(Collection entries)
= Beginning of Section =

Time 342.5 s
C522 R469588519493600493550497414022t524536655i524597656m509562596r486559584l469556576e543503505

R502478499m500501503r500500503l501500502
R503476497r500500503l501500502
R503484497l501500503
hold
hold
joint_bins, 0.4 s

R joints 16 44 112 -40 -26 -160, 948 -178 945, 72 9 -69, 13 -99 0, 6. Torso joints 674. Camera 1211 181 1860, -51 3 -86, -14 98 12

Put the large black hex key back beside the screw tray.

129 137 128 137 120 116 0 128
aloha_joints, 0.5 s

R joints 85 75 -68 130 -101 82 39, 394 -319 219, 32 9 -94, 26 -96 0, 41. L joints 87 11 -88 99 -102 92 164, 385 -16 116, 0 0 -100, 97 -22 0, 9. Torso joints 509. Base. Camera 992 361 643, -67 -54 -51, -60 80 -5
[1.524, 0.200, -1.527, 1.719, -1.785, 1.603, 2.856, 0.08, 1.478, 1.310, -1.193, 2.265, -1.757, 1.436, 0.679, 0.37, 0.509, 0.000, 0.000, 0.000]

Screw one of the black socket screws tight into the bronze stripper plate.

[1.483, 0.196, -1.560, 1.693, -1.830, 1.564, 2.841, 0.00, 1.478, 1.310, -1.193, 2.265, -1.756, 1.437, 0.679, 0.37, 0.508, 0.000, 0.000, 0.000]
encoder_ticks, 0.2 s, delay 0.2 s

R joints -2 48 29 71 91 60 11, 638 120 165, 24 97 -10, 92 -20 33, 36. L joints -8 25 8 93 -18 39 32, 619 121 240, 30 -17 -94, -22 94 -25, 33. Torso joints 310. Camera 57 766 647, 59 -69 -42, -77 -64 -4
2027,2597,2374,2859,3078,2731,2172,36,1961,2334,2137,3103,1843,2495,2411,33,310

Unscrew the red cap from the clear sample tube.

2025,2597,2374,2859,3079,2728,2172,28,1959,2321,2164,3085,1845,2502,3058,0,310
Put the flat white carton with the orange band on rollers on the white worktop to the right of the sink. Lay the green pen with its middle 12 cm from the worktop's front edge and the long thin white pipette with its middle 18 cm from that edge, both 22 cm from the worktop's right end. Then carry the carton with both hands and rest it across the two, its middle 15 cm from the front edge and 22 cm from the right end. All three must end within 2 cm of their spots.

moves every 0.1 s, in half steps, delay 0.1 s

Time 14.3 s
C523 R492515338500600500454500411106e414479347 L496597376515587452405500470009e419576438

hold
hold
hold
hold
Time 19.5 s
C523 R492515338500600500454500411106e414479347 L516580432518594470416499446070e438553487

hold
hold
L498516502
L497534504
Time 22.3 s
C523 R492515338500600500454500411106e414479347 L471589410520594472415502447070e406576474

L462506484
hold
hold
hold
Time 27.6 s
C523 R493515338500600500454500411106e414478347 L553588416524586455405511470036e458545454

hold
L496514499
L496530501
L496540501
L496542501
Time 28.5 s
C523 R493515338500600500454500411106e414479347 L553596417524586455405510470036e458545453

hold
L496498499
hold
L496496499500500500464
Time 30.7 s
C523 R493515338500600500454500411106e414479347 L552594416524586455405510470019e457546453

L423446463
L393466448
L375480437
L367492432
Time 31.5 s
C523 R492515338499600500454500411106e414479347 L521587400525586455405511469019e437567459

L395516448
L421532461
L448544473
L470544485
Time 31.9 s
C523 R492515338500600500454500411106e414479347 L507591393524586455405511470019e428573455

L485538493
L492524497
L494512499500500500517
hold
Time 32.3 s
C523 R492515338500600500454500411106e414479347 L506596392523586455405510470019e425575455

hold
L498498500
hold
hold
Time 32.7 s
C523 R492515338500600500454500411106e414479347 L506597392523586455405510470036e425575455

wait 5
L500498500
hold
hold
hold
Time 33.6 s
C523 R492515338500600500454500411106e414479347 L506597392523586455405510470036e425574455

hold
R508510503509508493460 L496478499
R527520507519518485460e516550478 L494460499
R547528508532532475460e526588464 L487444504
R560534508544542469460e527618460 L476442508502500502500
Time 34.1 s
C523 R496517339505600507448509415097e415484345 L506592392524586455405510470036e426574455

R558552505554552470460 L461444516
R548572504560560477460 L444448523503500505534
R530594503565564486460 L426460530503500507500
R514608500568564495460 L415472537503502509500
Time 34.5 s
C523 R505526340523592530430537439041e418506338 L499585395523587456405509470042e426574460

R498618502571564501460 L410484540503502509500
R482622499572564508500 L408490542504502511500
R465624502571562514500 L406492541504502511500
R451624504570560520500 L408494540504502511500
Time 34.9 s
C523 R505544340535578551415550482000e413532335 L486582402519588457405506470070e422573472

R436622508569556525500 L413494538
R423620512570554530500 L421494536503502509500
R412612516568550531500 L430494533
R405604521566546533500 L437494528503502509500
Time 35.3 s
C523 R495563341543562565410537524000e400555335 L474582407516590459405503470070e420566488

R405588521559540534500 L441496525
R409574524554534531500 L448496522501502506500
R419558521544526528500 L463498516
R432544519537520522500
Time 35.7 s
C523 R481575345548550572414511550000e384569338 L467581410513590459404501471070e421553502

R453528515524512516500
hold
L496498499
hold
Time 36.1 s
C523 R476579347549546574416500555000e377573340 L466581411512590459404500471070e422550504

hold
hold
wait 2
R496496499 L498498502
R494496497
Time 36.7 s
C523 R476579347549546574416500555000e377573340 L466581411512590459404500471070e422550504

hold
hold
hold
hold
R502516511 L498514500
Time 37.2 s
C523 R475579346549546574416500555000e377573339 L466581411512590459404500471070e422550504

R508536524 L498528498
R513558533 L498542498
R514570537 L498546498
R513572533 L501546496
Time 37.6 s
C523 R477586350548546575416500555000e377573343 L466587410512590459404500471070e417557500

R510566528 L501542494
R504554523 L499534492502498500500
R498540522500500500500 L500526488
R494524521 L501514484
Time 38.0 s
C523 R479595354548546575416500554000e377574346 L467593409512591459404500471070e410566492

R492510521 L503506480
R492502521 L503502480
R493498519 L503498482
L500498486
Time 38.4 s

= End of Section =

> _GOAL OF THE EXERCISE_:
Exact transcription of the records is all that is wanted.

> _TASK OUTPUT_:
Time 342.5 s
C522 R469588519493600493550497414022t524536655i524597656m509562596r486559584l469556576e543503505

R502478499m500501503r500500503l501500502
R503476497r500500503l501500502
R503484497l501500503
hold
hold
joint_bins, 0.4 s

R joints 16 44 112 -40 -26 -160, 948 -178 945, 72 9 -69, 13 -99 0, 6. Torso joints 674. Camera 1211 181 1860, -51 3 -86, -14 98 12

Put the large black hex key back beside the screw tray.

129 137 128 137 120 116 0 128
aloha_joints, 0.5 s

R joints 85 75 -68 130 -101 82 39, 394 -319 219, 32 9 -94, 26 -96 0, 41. L joints 87 11 -88 99 -102 92 164, 385 -16 116, 0 0 -100, 97 -22 0, 9. Torso joints 509. Base. Camera 992 361 643, -67 -54 -51, -60 80 -5
[1.524, 0.200, -1.527, 1.719, -1.785, 1.603, 2.856, 0.08, 1.478, 1.310, -1.193, 2.265, -1.757, 1.436, 0.679, 0.37, 0.509, 0.000, 0.000, 0.000]

Screw one of the black socket screws tight into the bronze stripper plate.

[1.483, 0.196, -1.560, 1.693, -1.830, 1.564, 2.841, 0.00, 1.478, 1.310, -1.193, 2.265, -1.756, 1.437, 0.679, 0.37, 0.508, 0.000, 0.000, 0.000]
encoder_ticks, 0.2 s, delay 0.2 s

R joints -2 48 29 71 91 60 11, 638 120 165, 24 97 -10, 92 -20 33, 36. L joints -8 25 8 93 -18 39 32, 619 121 240, 30 -17 -94, -22 94 -25, 33. Torso joints 310. Camera 57 766 647, 59 -69 -42, -77 -64 -4
2027,2597,2374,2859,3078,2731,2172,36,1961,2334,2137,3103,1843,2495,2411,33,310

Unscrew the red cap from the clear sample tube.

2025,2597,2374,2859,3079,2728,2172,28,1959,2321,2164,3085,1845,2502,3058,0,310
Put the flat white carton with the orange band on rollers on the white worktop to the right of the sink. Lay the green pen with its middle 12 cm from the worktop's front edge and the long thin white pipette with its middle 18 cm from that edge, both 22 cm from the worktop's right end. Then carry the carton with both hands and rest it across the two, its middle 15 cm from the front edge and 22 cm from the right end. All three must end within 2 cm of their spots.

moves every 0.1 s, in half steps, delay 0.1 s

Time 14.3 s
C523 R492515338500600500454500411106e414479347 L496597376515587452405500470009e419576438

hold
hold
hold
hold
Time 19.5 s
C523 R492515338500600500454500411106e414479347 L516580432518594470416499446070e438553487

hold
hold
L498516502
L497534504
Time 22.3 s
C523 R492515338500600500454500411106e414479347 L471589410520594472415502447070e406576474

L462506484
hold
hold
hold
Time 27.6 s
C523 R493515338500600500454500411106e414478347 L553588416524586455405511470036e458545454

hold
L496514499
L496530501
L496540501
L496542501
Time 28.5 s
C523 R493515338500600500454500411106e414479347 L553596417524586455405510470036e458545453

hold
L496498499
hold
L496496499500500500464
Time 30.7 s
C523 R493515338500600500454500411106e414479347 L552594416524586455405510470019e457546453

L423446463
L393466448
L375480437
L367492432
Time 31.5 s
C523 R492515338499600500454500411106e414479347 L521587400525586455405511469019e437567459

L395516448
L421532461
L448544473
L470544485
Time 31.9 s
C523 R492515338500600500454500411106e414479347 L507591393524586455405511470019e428573455

L485538493
L492524497
L494512499500500500517
hold
Time 32.3 s
C523 R492515338500600500454500411106e414479347 L506596392523586455405510470019e425575455

hold
L498498500
hold
hold
Time 32.7 s
C523 R492515338500600500454500411106e414479347 L506597392523586455405510470036e425575455

wait 5
L500498500
hold
hold
hold
Time 33.6 s
C523 R492515338500600500454500411106e414479347 L506597392523586455405510470036e425574455

hold
R508510503509508493460 L496478499
R527520507519518485460e516550478 L494460499
R547528508532532475460e526588464 L487444504
R560534508544542469460e527618460 L476442508502500502500
Time 34.1 s
C523 R496517339505600507448509415097e415484345 L506592392524586455405510470036e426574455

R558552505554552470460 L461444516
R548572504560560477460 L444448523503500505534
R530594503565564486460 L426460530503500507500
R514608500568564495460 L415472537503502509500
Time 34.5 s
C523 R505526340523592530430537439041e418506338 L499585395523587456405509470042e426574460

R498618502571564501460 L410484540503502509500
R482622499572564508500 L408490542504502511500
R465624502571562514500 L406492541504502511500
R451624504570560520500 L408494540504502511500
Time 34.9 s
C523 R505544340535578551415550482000e413532335 L486582402519588457405506470070e422573472

R436622508569556525500 L413494538
R423620512570554530500 L421494536503502509500
R412612516568550531500 L430494533
R405604521566546533500 L437494528503502509500
Time 35.3 s
C523 R495563341543562565410537524000e400555335 L474582407516590459405503470070e420566488

R405588521559540534500 L441496525
R409574524554534531500 L448496522501502506500
R419558521544526528500 L463498516
R432544519537520522500
Time 35.7 s
C523 R481575345548550572414511550000e384569338 L467581410513590459404501471070e421553502

R453528515524512516500
hold
L496498499
hold
Time 36.1 s
C523 R476579347549546574416500555000e377573340 L466581411512590459404500471070e422550504

hold
hold
wait 2
R496496499 L498498502
R494496497
Time 36.7 s
C523 R476579347549546574416500555000e377573340 L466581411512590459404500471070e422550504

hold
hold
hold
hold
R502516511 L498514500
Time 37.2 s
C523 R475579346549546574416500555000e377573339 L466581411512590459404500471070e422550504

R508536524 L498528498
R513558533 L498542498
R514570537 L498546498
R513572533 L501546496
Time 37.6 s
C523 R477586350548546575416500555000e377573343 L466587410512590459404500471070e417557500

R510566528 L501542494
R504554523 L499534492502498500500
R498540522500500500500 L500526488
R494524521 L501514484
Time 38.0 s
C523 R479595354548546575416500554000e377574346 L467593409512591459404500471070e410566492

R492510521 L503506480
R492502521 L503502480
R493498519 L503498482
L500498486
Time 38.4 s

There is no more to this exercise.